A responsabilidade civil do “Golpista do Tinder” no Brasil

*Ana Luiza Meggetto de Campos

O documentário “O Golpista do Tinder”, da Netflix, retrata a mais nova forma de estelionato praticada atualmente: a sentimental. O estelionato sentimental ocorre quando alguém se utiliza de uma relação de afeto para obter vantagens ilícitas no âmbito financeiro.

Ele narra a história do israelense Shimon Hayut que teria acumulado mais de 10 milhões de dólares em golpes aplicados em mulheres que conhecia pelo aplicativo Tinder. No aplicativo, Shimon Hayut se apresentava como filho de um milionário e enganava às vítimas dizendo que possuía inimigos que o perseguiam.

Assim, após criada uma relação de confiança entre ele e as vítimas, Shimon Hayut começava a pedir dinheiro emprestado, sob a justificativa de que estava enfrentando problemas de segurança para se proteger contra seus inimigos, e prometia devolvê-lo.

Em Israel, Shimon Hayut cumpriu, apenas, 05 (cinco) meses de prisão, de uma sentença de 01 (um) ano e 03 (três) meses, por outras acusações de fraude. Hoje, o “Golpista do Tinder” está livre e, novamente, desfruta de um estilo de vida de alto padrão social.

Mas, afinal, no Brasil, Shimon Hayut seria responsabilizado civilmente pelos danos materiais e morais causados às vítimas?

Já existem precedentes, nos tribunais brasileiros, de que, uma vez demostrada a prática do estelionato sentimental, o causador do dano deverá responder pelos danos materiais e morais causados à vítima.

Nesse contexto, o 5º Juizado Especial Cível de Brasília/DF condenou um homem ao pagamento de R$4.000,00 (quatro mil reais) a título de danos morais, e R$ 23.227,00 (vinte e três mil, duzentos e vinte e sete reais) a título de danos materiais, pelo ressarcimento de presentes pagos, em favor do estelionatário, pela vítima ludibriada.

O relacionamento amoroso era mantido à distância e a autora da ação foi enganada pelo réu, sob a promessa de que iriam se casar. Para o 5º Juizado Especial Cível de Brasília/DF, as provas do processo mostraram que “o réu se valeu dos sentimentos da autora, envolvendo a vítima com declarações, e da confiança amorosa típica de um casal, além de promessas, como a de um futuro casamento, a induziu e manteve em erro, com o intuito de obter vantagens, praticando assim estelionato afetivo”.

Nota-se que o estelionatário, ao aplicar o golpe, aproveita do estado de carência e de vulnerabilidade da vítima, com o objetivo de explorá-la economicamente, violando os princípios da lealdade e da confiança; o que configura, por si só, o dever de indenizar.

O estelionato sentimental é um crime que atinge não só a esfera patrimonial da vítima, mas, principalmente, a psicológica.

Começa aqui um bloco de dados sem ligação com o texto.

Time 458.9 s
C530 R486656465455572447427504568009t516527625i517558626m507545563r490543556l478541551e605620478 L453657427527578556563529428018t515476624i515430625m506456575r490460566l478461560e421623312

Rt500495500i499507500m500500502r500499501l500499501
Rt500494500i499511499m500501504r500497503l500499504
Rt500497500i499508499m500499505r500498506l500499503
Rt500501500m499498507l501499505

Afronta, diretamente, os direitos da personalidade da pessoa humana, dentre eles a moral, a honra, a virtude, a integridade, os quais são protegidos pelo ordenamento jurídico brasileiro.

À vista disso, os elementos caracterizadores da responsabilidade civil se fazem presentes, quais sejam, ato ilícito culposo, nexo causal e dano. Sendo assim, uma vez atingida a integridade psíquica da vítima, o causador do dano deve responder, não só pelas vantagens econômicas obtidas, mas, também, pelos danos extrapatrimoniais causados; os quais ultrapassam, e muito, o mero aborrecimento cotidiano.

Ademais, faz-se necessário que a vítima reúna todos os documentos que tiver, a fim de provar o alegado, como: mensagens de WhatsApp, e-mails, boletos de pagamento, comprovantes de transferência, extrato do cartão de crédito, entre outros. De preferência, com a elaboração de ata notarial em cartório.

Por fim, destaca-se, ainda, que um relacionamento afetivo é um acordo de vontades e, por isso, as expectativas criadas devem ser respeitadas, na direção do que preceitua o princípio da boa-fé objetiva.

É preciso ter cuidado, dessarte, com as novas formas de relacionamento criadas por meio das plataformas virtuais, principalmente, as do mundo “offline”. O namoro no “metaverso” já é uma realidade e as consequências jurídicas ainda estão sendo analisadas e construídas pelos tribunais brasileiros.

*Ana Luiza Meggetto de Campos é advogada associada no GMPR Advogados, Graduada pela Universidade Federal de Jataí e Pós-Graduanda em Responsabilidade Civil e Contratos.